Employee or Contractor: The Many Shades of Grey

1. Clear employer-contractor policies. From the time the business model is established, define the hard and the soft rules. Have a clearly written policy manual that guides the business decisions so that all parties have a clear understanding of the agreement.
Uber gives good open-ended pay, flexible hours, family activities, vehicle discounts. These are benefits. But do they provide contractors privileges such as health and dental coverages or paid time off similar to employees?
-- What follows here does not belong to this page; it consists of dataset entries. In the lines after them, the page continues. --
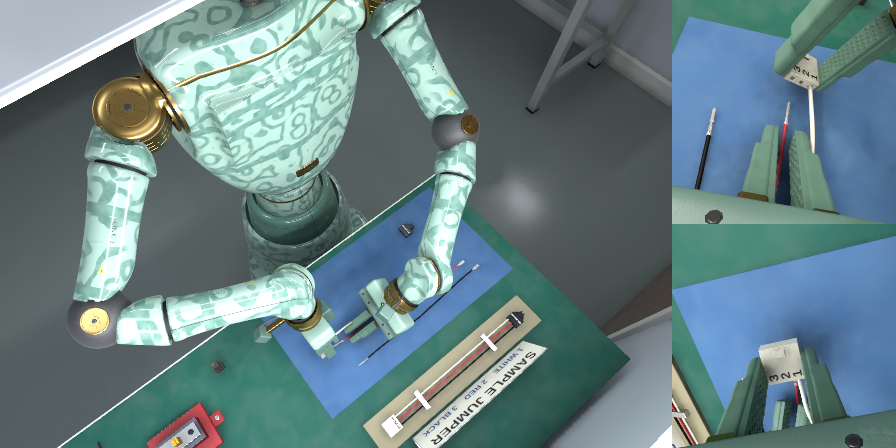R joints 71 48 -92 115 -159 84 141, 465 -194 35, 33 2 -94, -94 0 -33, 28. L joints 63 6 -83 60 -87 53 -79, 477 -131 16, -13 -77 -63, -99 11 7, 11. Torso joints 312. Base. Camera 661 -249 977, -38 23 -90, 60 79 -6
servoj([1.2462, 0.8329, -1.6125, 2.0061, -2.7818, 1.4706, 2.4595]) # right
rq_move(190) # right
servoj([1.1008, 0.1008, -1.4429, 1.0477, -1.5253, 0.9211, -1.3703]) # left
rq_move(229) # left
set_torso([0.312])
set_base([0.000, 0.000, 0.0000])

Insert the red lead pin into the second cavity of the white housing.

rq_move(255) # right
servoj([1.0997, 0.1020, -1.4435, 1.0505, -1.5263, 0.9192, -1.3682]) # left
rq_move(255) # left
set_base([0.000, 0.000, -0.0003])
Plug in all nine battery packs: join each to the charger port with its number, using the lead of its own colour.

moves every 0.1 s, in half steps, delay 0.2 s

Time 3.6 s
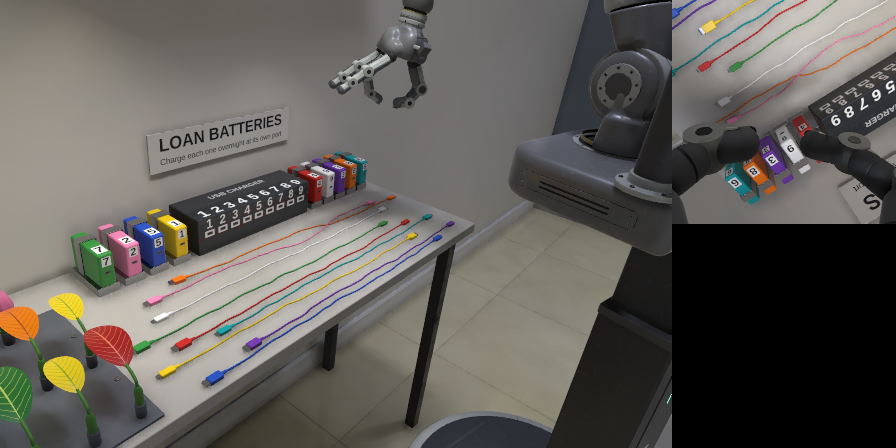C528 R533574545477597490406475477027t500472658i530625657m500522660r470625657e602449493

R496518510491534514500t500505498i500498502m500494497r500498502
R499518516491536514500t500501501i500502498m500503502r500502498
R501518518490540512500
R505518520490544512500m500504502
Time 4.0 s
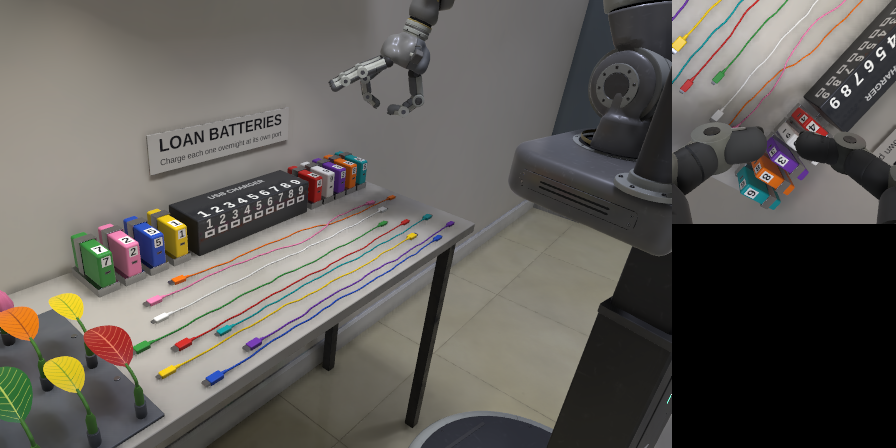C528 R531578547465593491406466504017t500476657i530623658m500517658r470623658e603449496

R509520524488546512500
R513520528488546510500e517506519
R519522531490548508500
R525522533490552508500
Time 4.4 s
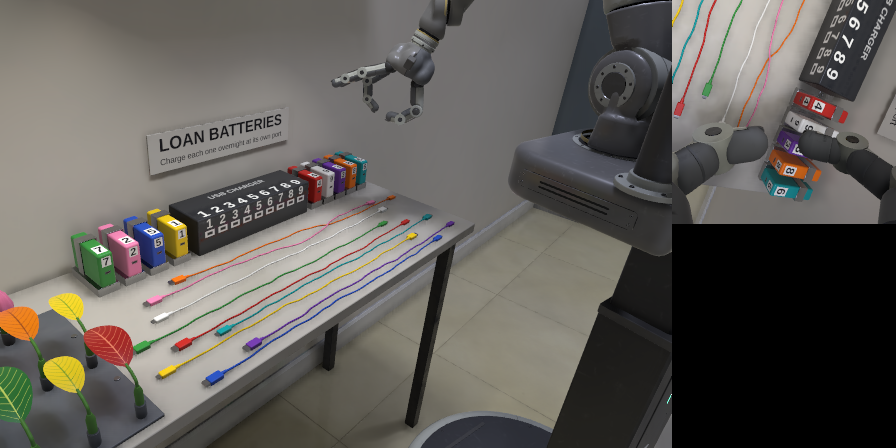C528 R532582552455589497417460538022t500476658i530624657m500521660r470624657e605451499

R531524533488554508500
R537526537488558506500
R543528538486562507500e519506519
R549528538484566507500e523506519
2. Size matters.  This helps determine the business model. Many times, contracting applies to small- or medium-scale types like caregiving businesses.
Shrewdly, the giant money-makers have a way of getting away with it to save up on overheads and other employee-related costs. Take FedEx and now, Uber. Had Uber stayed smaller than its 50 billion valuation, maybe they would have remained inconspicuous and would have easily avoided cases plaguing them today.

3. Exercise rights — operate within the legal framework.
FedEx lost their almost-10 year case and re-classified its more than 2,000 independent contractors to employees.

Once reported to the IRS, expect an audit. Once the courts determine employee status, it takes more time and money to change the decision. The consequences are substantial and taking the risk is not an option.

Along with the IRS, Department of Labor, State Unemployment, and others add to the cost of converting to an employee model of business.

4. Honesty is still the best policy. No cliché can ever be more meaningful than this. Yet, it is a golden rule approaching extinction. Authenticity seals the employer-contractor or employer-employee relationship directing the proper course of action when clarification is required.

Uber declares that it is “nothing more than a technology platform”. Say what? They could have commissioned robots instead, programmed to switch on and off as they please.  Like many, Uber is in the service business where people use technology to meet their needs.

Here’s the clincher. Despite the tough blow, many believe that Uber will win the battle years from now.

Oh, going back to Barbara Berwick, she now enterprises a start-up known as Rideshare School teaching drivers to argue employee status. And, going back to the question posed earlier, rights will certainly not be eroded as long as workers will not allow it. Take it from Barbara.

Meanwhile, a solution awaits Uber. Take it from Travis.